The Occupy London Stock Exchange (Occupy LSX) protest could and should be evicted from the steps of St. Paul’s Cathedral , Britain’s High Court ruled today. The protest began on October 15, 2011, and Occupy London has already said it will appeal. The judge said that there was a “pressing need” for the streets to be cleared and for people to be allowed unrestricted access to St. Paul’s Cathedral.
John Cooper QC, one of Occupy London’s defenders, said that the impact of the occupation was over-exaggerated – St. Paul’s has been open since late October – and that courts should be guarding the people’s right to protest.
Eviction papers were first issued against Occupy London in mid-November, and at Mr Justice Lindblom announced 2:30 p.m. the results of a five-day hearing before Christmas. It was not in favor of the Occupiers. The protestors called a press conference, and said they would file an appeal. About an hour later, news came in that the campers would have just three days to move out, though they had asked for seven.
At just after four, Occupy LSX heard that they had been denied the right to appeal through the High Court, and that they could not camp during the daytime and remove tents at night. However, they have five days to appeal through the Court of Appeal. Within the hour, this was amended to seven days.
Aside from violence, arrests and hygiene issues, some of which have been solved in London by the judicious use of porta-potties, the greatest criticism of the Occupy Movement has been its lack of singular focus. While protestors run the gamut from teenagers to retirees, there has never been true leadership or direction. Some are anti-capitalism; others are anti-haves and have-nots; others want affordable schooling and homes. At least there is a general theme; and a camp is better than riots.
The 99% is a recurring theme throughout the entire Occupy Movement, indicating imbalance in the distribution of wealth. The church, left- and right-wing extremists and other “special interests” have tried to claim followers. Yet during the three-month run of Occupy LSX, a food tent, portable toilets and impromptu library were set up to attend to three basic human needs: Dummies, the protestors were not.
Occupy London LSX timeline
- October 15 2011: Occupy LSX begins
- October 28 2011: St. Paul’s Cathedral reopens
- October 25 2011: A second camp starts in Finsbury Square
- October 31 2011: Dean of St. Paul’s, The Very Reverend Graeme Knowles, resigns
- November 1 2011: St. Paul’s Cathedral and London Corporation withdraw legal action
- November 9 2011: Students protest greatly increased university fees
- November 16 2011: City of London tries to evict Occupy LSX
- November 30 2011: One of the largest public sector strikes in Britain’s history is staged; City of London serves enforcement notices
- December 19 2011: Eviction hearing begins
- January 18 2012: High Court judge upholds the eviction
The London Corporation, which looks after the core square mile of the City of London, claims that, by the time all this is over, it will have spent nearly half a million pounds through cleanup and policing, not including legal fees which, reportedly, are approaching another quarter-million.

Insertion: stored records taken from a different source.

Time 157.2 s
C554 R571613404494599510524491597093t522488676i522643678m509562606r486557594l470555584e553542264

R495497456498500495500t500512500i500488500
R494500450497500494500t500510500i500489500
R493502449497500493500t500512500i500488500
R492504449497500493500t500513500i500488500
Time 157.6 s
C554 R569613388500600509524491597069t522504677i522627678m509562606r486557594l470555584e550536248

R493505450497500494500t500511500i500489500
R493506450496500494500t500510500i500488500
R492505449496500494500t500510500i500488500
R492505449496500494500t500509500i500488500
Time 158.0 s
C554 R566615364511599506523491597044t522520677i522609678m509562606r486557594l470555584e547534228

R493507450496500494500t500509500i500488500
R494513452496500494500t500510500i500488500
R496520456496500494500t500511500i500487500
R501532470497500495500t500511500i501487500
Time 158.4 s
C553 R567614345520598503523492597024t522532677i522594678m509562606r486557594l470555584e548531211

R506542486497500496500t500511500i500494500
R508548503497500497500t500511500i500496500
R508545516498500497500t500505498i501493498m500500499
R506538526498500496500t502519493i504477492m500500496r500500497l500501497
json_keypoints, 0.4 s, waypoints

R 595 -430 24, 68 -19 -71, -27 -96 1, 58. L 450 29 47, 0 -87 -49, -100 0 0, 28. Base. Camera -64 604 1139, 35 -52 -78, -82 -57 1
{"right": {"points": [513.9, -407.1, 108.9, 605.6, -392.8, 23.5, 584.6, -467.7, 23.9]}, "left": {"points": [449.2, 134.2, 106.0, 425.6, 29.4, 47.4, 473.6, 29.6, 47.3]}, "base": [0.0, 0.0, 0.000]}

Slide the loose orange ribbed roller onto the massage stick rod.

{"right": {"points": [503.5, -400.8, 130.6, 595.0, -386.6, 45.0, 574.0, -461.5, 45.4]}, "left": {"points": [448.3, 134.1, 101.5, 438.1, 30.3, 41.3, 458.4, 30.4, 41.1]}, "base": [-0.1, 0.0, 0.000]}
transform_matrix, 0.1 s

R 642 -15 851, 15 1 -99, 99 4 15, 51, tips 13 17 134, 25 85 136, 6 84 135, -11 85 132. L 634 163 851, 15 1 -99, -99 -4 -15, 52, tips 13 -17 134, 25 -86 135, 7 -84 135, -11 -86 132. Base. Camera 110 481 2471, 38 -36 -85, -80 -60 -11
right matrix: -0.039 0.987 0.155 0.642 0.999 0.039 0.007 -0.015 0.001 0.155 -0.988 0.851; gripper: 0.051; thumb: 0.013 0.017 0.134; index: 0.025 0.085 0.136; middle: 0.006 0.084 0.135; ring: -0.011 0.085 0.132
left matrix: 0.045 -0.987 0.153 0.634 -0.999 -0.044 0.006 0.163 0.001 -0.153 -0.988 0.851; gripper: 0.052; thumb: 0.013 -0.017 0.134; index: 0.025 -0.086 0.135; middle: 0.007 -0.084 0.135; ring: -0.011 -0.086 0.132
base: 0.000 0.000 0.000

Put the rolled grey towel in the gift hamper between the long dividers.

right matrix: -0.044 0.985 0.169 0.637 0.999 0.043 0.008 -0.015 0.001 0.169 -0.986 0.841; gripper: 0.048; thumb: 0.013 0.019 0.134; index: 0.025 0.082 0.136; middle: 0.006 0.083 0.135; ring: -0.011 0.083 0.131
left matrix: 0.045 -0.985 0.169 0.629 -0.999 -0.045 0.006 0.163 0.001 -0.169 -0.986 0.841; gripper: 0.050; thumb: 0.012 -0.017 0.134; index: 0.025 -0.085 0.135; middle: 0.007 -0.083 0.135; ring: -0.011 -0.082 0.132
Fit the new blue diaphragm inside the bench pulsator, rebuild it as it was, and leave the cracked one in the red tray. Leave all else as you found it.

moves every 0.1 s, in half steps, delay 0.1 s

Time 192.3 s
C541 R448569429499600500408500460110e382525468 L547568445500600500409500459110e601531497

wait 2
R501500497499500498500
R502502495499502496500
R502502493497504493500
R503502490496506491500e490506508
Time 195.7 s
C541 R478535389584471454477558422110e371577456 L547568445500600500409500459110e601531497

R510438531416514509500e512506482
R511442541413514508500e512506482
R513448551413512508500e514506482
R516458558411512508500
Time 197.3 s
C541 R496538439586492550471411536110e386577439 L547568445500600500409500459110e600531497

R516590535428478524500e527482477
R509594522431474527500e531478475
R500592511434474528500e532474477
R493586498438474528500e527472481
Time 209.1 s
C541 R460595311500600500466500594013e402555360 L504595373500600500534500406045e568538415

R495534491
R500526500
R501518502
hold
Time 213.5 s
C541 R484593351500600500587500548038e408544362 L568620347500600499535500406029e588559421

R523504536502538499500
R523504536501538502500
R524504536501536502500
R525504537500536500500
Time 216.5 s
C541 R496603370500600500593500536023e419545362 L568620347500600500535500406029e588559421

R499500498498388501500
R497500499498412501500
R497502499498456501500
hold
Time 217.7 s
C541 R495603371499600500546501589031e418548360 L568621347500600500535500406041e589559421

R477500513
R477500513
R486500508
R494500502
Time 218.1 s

Famous visitors to Occupy LSX have included Reverend Jesse Jones, Julian Assange and Alan Moore, whose Guy Fawkes character has become the de facto mask for those who didn’t want their time in Occupy to haunt them later…and to show solidarity.
Despite the closure and the likely denial of appeal in a week’s time, the Occupy London protestors can at least be sure that their general theme has been heard. In London, as elsewhere, change is needed, and some of that change should come through the efforts of Occupy London. Perhaps, just perhaps, a dialog will now start.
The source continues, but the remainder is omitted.